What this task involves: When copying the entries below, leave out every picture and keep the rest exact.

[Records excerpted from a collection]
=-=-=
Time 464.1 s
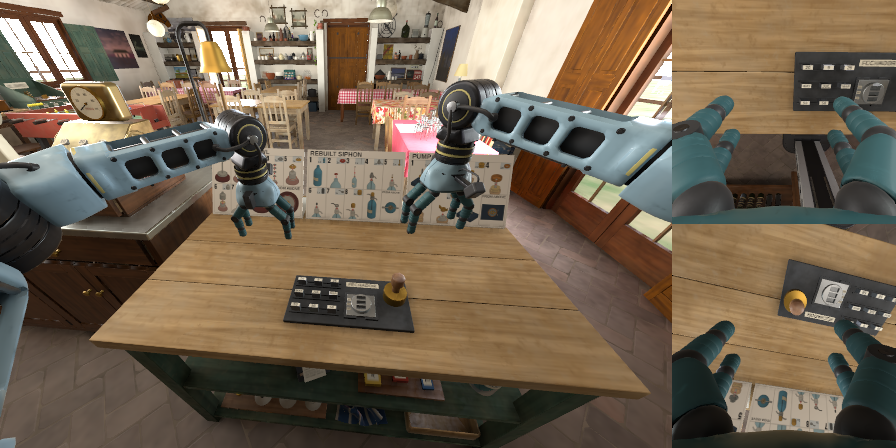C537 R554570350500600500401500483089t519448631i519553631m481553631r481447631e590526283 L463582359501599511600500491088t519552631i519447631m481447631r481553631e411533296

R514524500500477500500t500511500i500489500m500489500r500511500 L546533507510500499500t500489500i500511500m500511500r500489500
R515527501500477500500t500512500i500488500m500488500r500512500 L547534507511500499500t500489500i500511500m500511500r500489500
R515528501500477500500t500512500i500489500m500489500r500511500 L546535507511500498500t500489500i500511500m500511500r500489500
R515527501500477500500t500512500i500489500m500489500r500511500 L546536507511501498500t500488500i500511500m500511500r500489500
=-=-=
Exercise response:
Time 464.1 s
C537 R554570350500600500401500483089t519448631i519553631m481553631r481447631e590526283 L463582359501599511600500491088t519552631i519447631m481447631r481553631e411533296

R514524500500477500500t500511500i500489500m500489500r500511500 L546533507510500499500t500489500i500511500m500511500r500489500
R515527501500477500500t500512500i500488500m500488500r500512500 L547534507511500499500t500489500i500511500m500511500r500489500
R515528501500477500500t500512500i500489500m500489500r500511500 L546535507511500498500t500489500i500511500m500511500r500489500
R515527501500477500500t500512500i500489500m500489500r500511500 L546536507511501498500t500488500i500511500m500511500r500489500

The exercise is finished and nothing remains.